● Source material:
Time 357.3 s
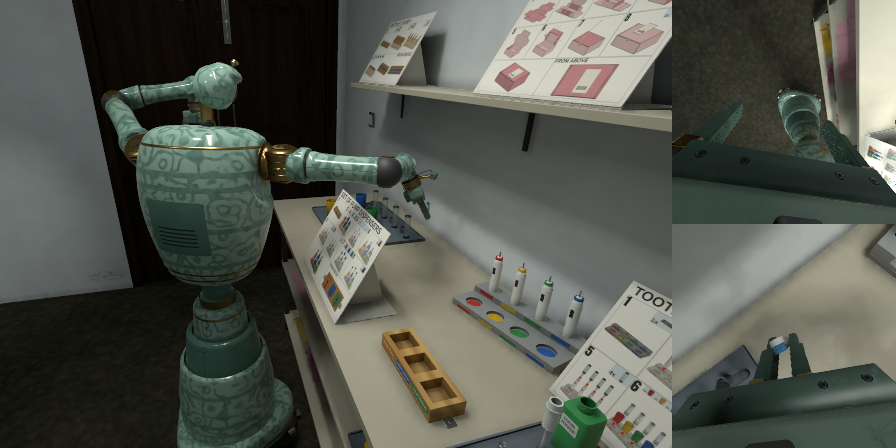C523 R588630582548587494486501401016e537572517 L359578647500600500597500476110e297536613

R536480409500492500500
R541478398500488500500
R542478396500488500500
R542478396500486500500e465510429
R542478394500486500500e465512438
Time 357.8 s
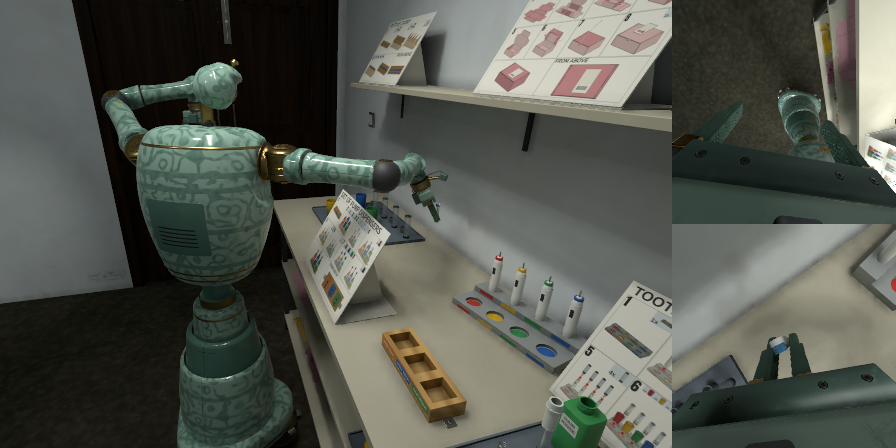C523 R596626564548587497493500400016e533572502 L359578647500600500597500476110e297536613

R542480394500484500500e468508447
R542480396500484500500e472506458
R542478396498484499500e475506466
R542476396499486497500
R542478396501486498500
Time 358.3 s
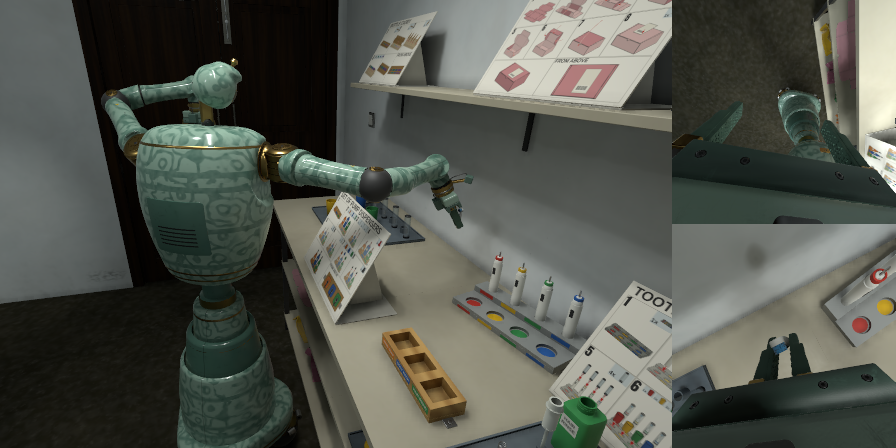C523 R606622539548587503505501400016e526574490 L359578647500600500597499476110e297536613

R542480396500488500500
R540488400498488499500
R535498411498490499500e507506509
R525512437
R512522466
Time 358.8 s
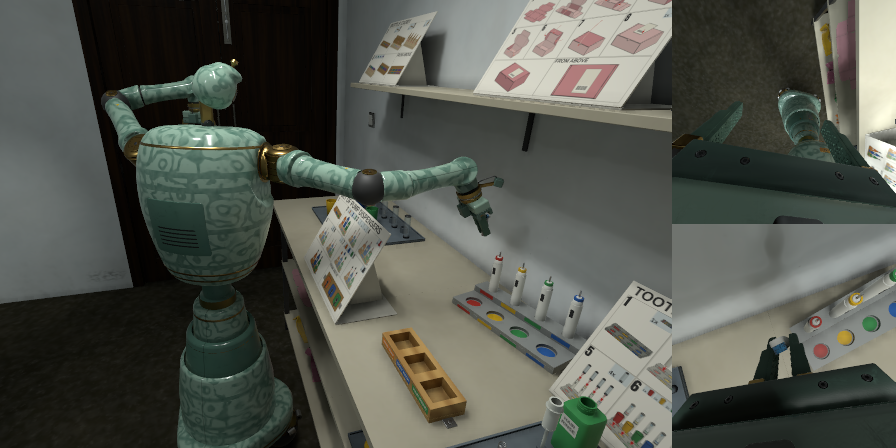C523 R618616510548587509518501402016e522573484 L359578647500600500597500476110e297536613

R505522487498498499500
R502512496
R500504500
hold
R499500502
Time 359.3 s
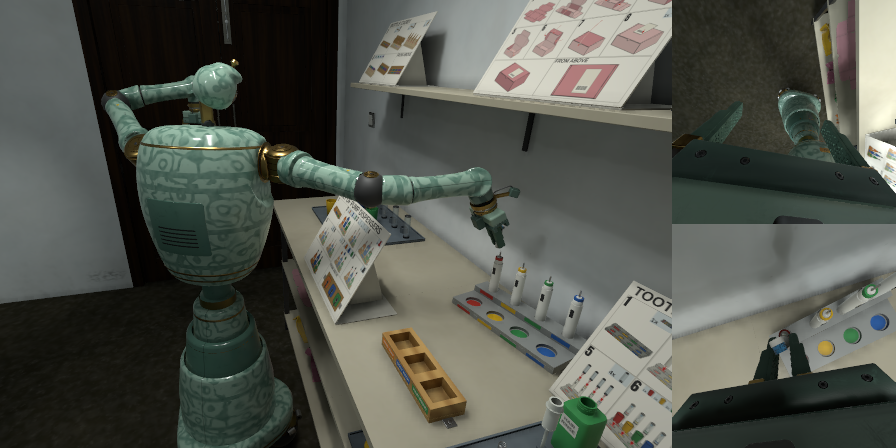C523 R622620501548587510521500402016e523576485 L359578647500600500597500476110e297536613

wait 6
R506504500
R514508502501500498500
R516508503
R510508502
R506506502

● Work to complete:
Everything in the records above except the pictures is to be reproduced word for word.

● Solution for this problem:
Time 357.3 s
C523 R588630582548587494486501401016e537572517 L359578647500600500597500476110e297536613

R536480409500492500500
R541478398500488500500
R542478396500488500500
R542478396500486500500e465510429
R542478394500486500500e465512438
Time 357.8 s
C523 R596626564548587497493500400016e533572502 L359578647500600500597500476110e297536613

R542480394500484500500e468508447
R542480396500484500500e472506458
R542478396498484499500e475506466
R542476396499486497500
R542478396501486498500
Time 358.3 s
C523 R606622539548587503505501400016e526574490 L359578647500600500597499476110e297536613

R542480396500488500500
R540488400498488499500
R535498411498490499500e507506509
R525512437
R512522466
Time 358.8 s
C523 R618616510548587509518501402016e522573484 L359578647500600500597500476110e297536613

R505522487498498499500
R502512496
R500504500
hold
R499500502
Time 359.3 s
C523 R622620501548587510521500402016e523576485 L359578647500600500597500476110e297536613

wait 6
R506504500
R514508502501500498500
R516508503
R510508502
R506506502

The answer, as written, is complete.